O yüzden ülkemizde ‘siyasi etkilerle’ karar alınıp işlem yapıldığı, adalet sistemimizin siyasal iktidarın etkisinde kaldığı kuşkusu ve endişeleri giderek artıyor.
Bu, ülkemizi karanlığa sürükleyen nedenlerin başında gelen bir kötülüktür.

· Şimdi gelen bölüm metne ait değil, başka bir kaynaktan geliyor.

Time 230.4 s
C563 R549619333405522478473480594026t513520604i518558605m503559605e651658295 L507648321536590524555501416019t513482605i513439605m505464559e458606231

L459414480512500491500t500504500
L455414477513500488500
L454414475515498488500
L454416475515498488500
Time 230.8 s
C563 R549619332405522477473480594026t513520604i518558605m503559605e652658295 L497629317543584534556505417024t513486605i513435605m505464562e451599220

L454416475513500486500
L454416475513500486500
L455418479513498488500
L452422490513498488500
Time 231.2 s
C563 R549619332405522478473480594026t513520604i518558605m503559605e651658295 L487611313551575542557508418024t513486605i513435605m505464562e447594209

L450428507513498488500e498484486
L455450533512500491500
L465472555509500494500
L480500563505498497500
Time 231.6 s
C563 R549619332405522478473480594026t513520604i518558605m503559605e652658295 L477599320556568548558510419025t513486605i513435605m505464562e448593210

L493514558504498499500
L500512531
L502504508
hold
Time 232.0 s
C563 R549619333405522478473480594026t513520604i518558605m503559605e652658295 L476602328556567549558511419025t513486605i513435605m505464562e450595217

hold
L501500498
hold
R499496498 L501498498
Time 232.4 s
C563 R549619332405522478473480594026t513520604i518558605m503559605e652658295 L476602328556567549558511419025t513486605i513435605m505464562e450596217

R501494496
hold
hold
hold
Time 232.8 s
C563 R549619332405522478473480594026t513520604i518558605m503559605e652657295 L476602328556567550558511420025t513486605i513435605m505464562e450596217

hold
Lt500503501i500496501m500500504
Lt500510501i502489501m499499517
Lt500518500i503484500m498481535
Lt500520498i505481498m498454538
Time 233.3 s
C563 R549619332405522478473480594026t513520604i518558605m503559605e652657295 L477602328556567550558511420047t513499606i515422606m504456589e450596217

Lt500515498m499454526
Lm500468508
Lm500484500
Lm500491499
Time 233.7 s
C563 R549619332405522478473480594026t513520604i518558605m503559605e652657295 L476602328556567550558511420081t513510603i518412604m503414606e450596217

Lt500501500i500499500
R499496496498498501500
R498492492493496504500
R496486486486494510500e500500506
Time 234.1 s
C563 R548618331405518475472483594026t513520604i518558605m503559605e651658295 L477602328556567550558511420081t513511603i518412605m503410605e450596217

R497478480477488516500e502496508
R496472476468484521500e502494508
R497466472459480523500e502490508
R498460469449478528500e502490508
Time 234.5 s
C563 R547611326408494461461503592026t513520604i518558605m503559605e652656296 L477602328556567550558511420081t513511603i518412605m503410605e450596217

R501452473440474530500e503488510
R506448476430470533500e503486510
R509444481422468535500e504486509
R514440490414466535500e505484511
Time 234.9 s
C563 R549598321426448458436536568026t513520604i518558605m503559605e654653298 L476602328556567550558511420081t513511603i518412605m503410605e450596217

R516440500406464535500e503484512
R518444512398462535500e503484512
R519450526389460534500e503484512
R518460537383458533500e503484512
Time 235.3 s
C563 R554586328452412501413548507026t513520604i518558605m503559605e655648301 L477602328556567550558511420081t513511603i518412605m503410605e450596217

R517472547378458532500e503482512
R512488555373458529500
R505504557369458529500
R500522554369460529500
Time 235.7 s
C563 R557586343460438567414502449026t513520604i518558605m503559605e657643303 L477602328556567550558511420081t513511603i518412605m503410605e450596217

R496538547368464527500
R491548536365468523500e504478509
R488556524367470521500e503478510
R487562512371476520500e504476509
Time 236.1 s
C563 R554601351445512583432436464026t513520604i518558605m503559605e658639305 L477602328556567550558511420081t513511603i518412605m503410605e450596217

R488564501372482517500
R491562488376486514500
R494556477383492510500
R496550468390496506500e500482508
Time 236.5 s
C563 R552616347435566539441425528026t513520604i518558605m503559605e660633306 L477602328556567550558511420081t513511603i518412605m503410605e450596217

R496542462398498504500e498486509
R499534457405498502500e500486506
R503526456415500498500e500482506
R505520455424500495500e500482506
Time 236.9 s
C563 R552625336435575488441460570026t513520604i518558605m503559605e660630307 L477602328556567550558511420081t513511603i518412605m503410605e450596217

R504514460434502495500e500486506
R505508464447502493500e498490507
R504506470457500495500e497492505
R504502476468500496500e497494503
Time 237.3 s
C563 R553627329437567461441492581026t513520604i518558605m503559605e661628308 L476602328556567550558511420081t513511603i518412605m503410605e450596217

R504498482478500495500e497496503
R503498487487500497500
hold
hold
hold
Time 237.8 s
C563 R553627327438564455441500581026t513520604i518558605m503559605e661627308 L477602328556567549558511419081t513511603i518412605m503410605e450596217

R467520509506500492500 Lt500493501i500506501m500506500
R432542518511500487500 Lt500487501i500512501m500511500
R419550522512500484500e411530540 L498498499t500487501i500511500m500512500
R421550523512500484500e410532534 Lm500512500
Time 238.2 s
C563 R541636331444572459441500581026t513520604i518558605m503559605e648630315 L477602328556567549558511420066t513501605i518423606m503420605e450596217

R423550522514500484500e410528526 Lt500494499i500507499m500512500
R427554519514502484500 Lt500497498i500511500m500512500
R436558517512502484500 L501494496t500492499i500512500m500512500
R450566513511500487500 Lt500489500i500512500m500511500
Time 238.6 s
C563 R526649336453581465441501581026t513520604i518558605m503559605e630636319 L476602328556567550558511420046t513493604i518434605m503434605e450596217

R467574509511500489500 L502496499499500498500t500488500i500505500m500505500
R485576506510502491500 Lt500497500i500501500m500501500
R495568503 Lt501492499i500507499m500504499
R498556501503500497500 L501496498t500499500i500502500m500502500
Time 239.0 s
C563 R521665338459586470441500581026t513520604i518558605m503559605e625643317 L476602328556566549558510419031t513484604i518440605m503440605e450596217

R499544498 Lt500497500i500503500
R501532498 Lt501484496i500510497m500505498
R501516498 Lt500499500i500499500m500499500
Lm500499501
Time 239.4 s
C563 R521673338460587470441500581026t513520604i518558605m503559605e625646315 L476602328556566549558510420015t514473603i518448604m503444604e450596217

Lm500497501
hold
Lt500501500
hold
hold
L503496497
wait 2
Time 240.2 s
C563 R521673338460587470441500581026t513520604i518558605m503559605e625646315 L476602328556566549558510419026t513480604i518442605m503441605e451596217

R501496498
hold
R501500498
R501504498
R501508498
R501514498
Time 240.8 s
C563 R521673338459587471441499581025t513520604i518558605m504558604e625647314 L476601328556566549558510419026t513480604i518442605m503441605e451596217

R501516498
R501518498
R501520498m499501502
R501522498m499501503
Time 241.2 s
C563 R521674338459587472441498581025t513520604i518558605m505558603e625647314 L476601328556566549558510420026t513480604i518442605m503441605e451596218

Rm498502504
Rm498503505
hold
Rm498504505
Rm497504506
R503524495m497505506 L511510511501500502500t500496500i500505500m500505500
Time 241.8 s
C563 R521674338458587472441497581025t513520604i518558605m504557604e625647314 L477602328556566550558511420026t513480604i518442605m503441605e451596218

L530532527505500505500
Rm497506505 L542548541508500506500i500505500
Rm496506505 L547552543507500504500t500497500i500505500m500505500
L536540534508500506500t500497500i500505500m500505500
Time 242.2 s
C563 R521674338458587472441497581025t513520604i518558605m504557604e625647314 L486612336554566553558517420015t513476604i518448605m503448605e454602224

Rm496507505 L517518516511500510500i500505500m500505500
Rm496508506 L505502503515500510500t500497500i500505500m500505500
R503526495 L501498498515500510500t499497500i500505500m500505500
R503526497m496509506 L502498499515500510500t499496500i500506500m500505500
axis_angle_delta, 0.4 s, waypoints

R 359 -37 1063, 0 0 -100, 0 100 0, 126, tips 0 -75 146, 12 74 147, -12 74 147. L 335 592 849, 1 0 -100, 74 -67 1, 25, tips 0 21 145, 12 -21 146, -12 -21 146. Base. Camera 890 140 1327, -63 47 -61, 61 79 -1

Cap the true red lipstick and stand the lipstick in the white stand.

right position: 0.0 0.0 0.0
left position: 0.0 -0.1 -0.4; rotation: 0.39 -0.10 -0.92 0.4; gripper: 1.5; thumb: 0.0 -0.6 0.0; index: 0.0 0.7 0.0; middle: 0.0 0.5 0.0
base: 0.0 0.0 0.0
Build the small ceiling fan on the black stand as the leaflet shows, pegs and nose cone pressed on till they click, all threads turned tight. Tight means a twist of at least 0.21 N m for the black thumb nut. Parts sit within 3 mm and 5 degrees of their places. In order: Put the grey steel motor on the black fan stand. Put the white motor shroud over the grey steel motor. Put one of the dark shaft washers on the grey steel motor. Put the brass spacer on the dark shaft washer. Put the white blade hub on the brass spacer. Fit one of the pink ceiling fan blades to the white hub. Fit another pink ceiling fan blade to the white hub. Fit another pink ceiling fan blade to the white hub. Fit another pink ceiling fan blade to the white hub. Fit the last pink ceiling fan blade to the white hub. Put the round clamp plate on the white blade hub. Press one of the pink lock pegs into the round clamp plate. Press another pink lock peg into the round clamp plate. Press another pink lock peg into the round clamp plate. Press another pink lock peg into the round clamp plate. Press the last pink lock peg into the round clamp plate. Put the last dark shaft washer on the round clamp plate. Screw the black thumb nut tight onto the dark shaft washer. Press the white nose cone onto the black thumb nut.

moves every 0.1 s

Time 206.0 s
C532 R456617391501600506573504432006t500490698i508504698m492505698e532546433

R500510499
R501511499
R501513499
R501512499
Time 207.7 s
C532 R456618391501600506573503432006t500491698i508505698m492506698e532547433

Bu bakımdan adalete çok önem vermemiz gerekiyor.”

★★★

Önceki yıllarda Ankara Barosu’nda başkanlık yapan Yekta Güngör Özden, Adli Yıl’ın açılışının, aynı zamanda parti başkanı olan Cumhurbaşkanı’nın sarayında yapılmasına karşı çıkan (başta öncü İzmir Barosu olmak üzere) tüm Baro Başkanlarını destekliyor ve yürekten kutluyor.

Büyük çelişki!


CHP lideri Kemal Kılıçdaroğlu’nun “Memleketin bu ortamında erken seçim talebimiz olamaz” mealinde konuşması üzerine, eski Sağlık ve Devlet Bakanı Rifat Serdaroğlu “Bu milletin dört yıl daha azap çekmesini mi istiyorsunuz?” diye sormuştu.
Bu iktidar madem ülkeyi kötü duruma getirdi, o halde gitmeli, öyle değil mi?
Fakat hayır! Kılıçdaroğlu “AKP kalsın, kendi pisliğini kendi temizlesin!” diyor.
AKP, kendi bozduğu sistemi düzeltebilecek yetenekte olsa ülkeyi bu duruma getirir miydi?
Kılıçdaroğlu’nun kısa bir süre önce Artvin’in Şavşat İlçesi’nde yaptığı konuşma içine düştüğü çelişkiyi net olarak gösteriyor:

★★★

Kılıçdaroğlu, Şavşat’ta şöyle demişti:
“Türkiye kavgalardan bıktı! Ülke yanlış siyaset nedeniyle farklı yerlere sürüklendi.
İşsiz birisinin, cebinde para olmayan birisinin sokaklarda rahat gezemeyeceğini biliyorlar mı acaba?
Yeter artık ya! Vallahi de billahi de yeter!
Millet artık öyle bir noktaya geldi ki, iş yok, güç yok!
Daha dün Hopa’da bir kadın geldi, ‘3 kızım var, üçü de üniversiteyi bitirdi, işsiz’ dedi.
Hangi, sıkıntılara girdiğini, boğazından kestiğini, onu hangi umutlarla okuttuğunu gayet iyi biliyorum.
Kim iş verecek? Onları düşünen kim? Bu iktidarın yoksulu düşündüğü yok!”
Kılıçdaroğlu bu sözlerinde çok haklı... Millet gerçekten eziyet çekiyor.
Fakat onun haksız olduğu şey “AKP 4 yıl daha iktidarda kalsın” görüşü... Yani millet 4 yıl daha eziyet çeksin, öyle mi?
Türkiye’nin düzlüğe çıkması için bu iktidarın bir an önce demokrasi içinde gitmesi lâzım!

GÜNÜN SÖZÜ

Doğduğum zaman niçin ağladığımı şimdi daha iyi anlıyorum!